Omer’s undertaking, spurred by the breakdown of her marriage, leads her to reflect on her own involvement with religion and to set out on a worldwide investigative pilgrimage. Weaving deftly between travel writing and memories from her old life, she examines the ways patriarchal culture can pervade even “progressive” spaces like her former church community.

Author Louise Omer. Photo: Sia Duff

Omer embraced Pentecostalism as a teenager, eventually rising through the ranks to become a trusted preacher. She characterises its doctrine as a potent blend of community-based social justice and “neoliberal, individualist” self-help, reinforced by emotionally charged services, careful marketing, and a hierarchical leadership structure.

Looking back, Omer realises the extent to which her practice of submission before a masculine God translated into a similar state of unquestioning devotion to charismatic male mentors and a critical, controlling husband.

Her search for alternatives is a transformative and often lonely one. She embarks on an eight-hour pilgrimage to honour La Virgen de Guadalupe in Mexico City, discusses genderless pronouns for God with pioneering Swedish priests, and reconnects with her body in the Scottish wilderness. Omer is a keen observer, and her writing is meticulously descriptive (readers are rarely left in doubt as to the colour of the sky, or the texture of a new acquaintance’s hair).

When she approaches a new place with preconceived ideas about what she hopes to find, Omer’s research methods can sometimes be, as she notes with admirable honesty, “arrogant” and “self-focused” – not a far cry from the mindset she observed within the church.

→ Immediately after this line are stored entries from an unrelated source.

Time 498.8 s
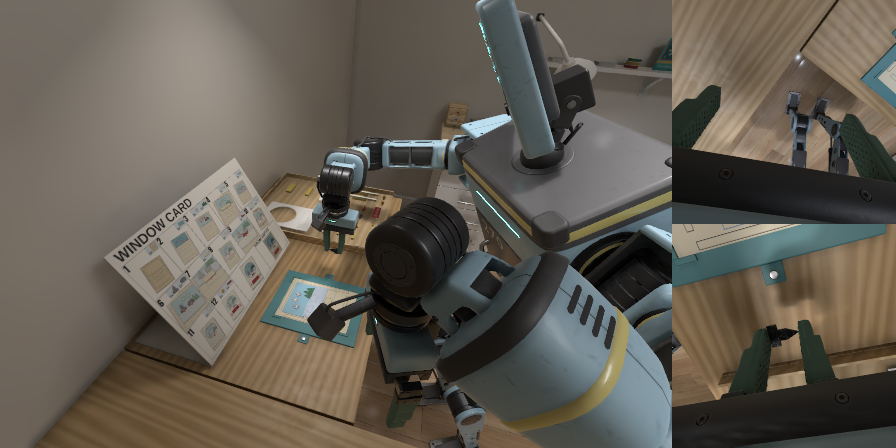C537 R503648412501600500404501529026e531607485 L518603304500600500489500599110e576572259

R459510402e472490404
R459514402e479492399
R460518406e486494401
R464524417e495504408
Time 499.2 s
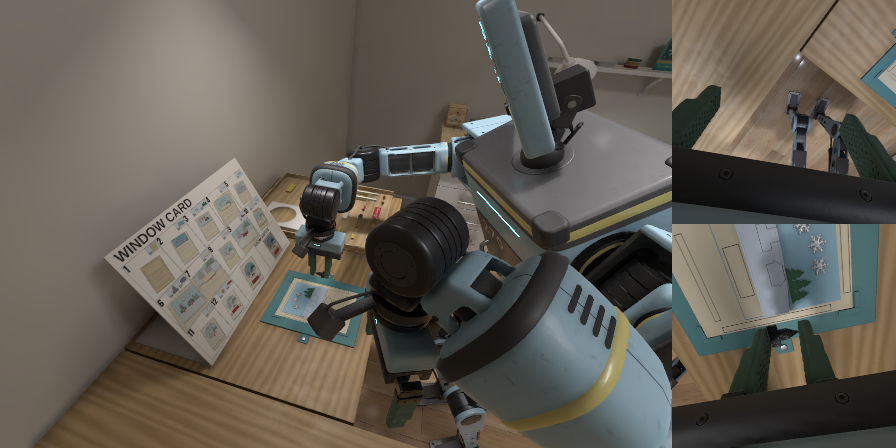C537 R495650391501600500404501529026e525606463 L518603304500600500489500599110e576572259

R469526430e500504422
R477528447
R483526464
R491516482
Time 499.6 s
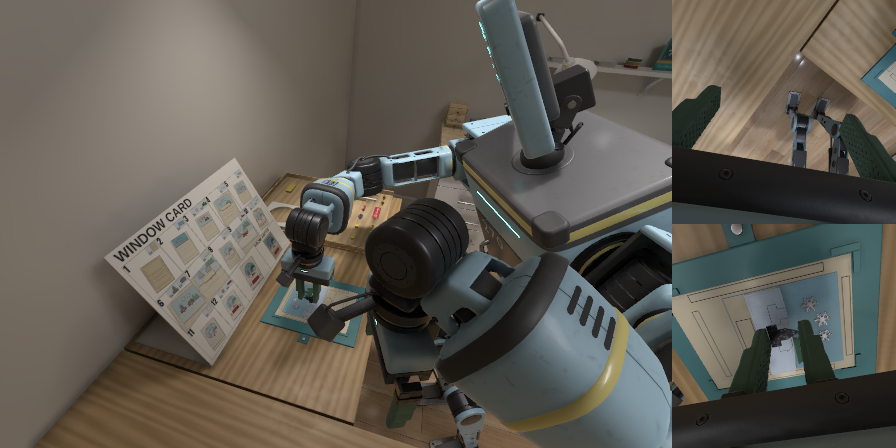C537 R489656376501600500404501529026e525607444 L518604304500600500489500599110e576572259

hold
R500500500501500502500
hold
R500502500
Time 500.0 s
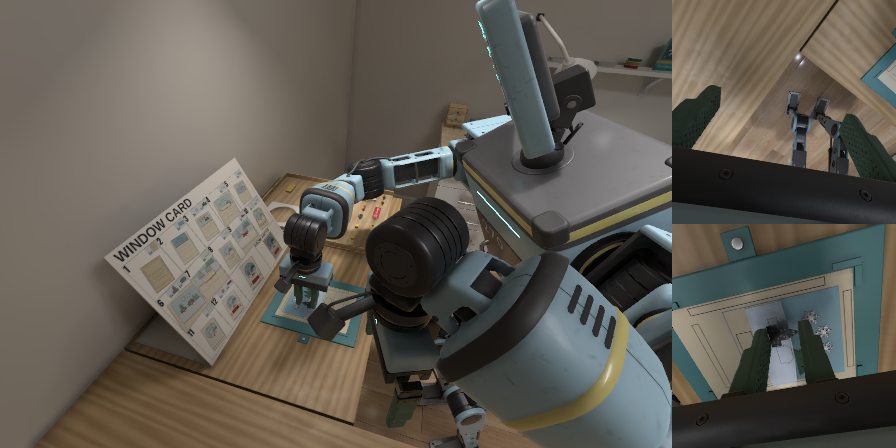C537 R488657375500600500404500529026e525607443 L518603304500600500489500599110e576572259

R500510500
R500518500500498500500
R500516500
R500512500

Although she is rightly cautious about examining religions of which she has no first-hand knowledge, it is through learning from Muslim and Jewish feminist theologians that she recognises the limitations of her own perspective, and the complexities of navigating centuries of cultural history and tradition.

Where Omer particularly excels is in analysing how symbols, rituals, and language are used to condition belief and fortify power structures. As she reiterates throughout the book, when the language and images used to denote divine perfection are exclusively male, men see their identities represented and affirmed in a way no one else can.

Omer concludes not with a single, definitive solution, but with an invitation to reclaim rituals and rethink conventions, and above all to keep asking difficult questions.

Holy Woman – A Divine Adventure, by Louise Omer, is published by Scribe.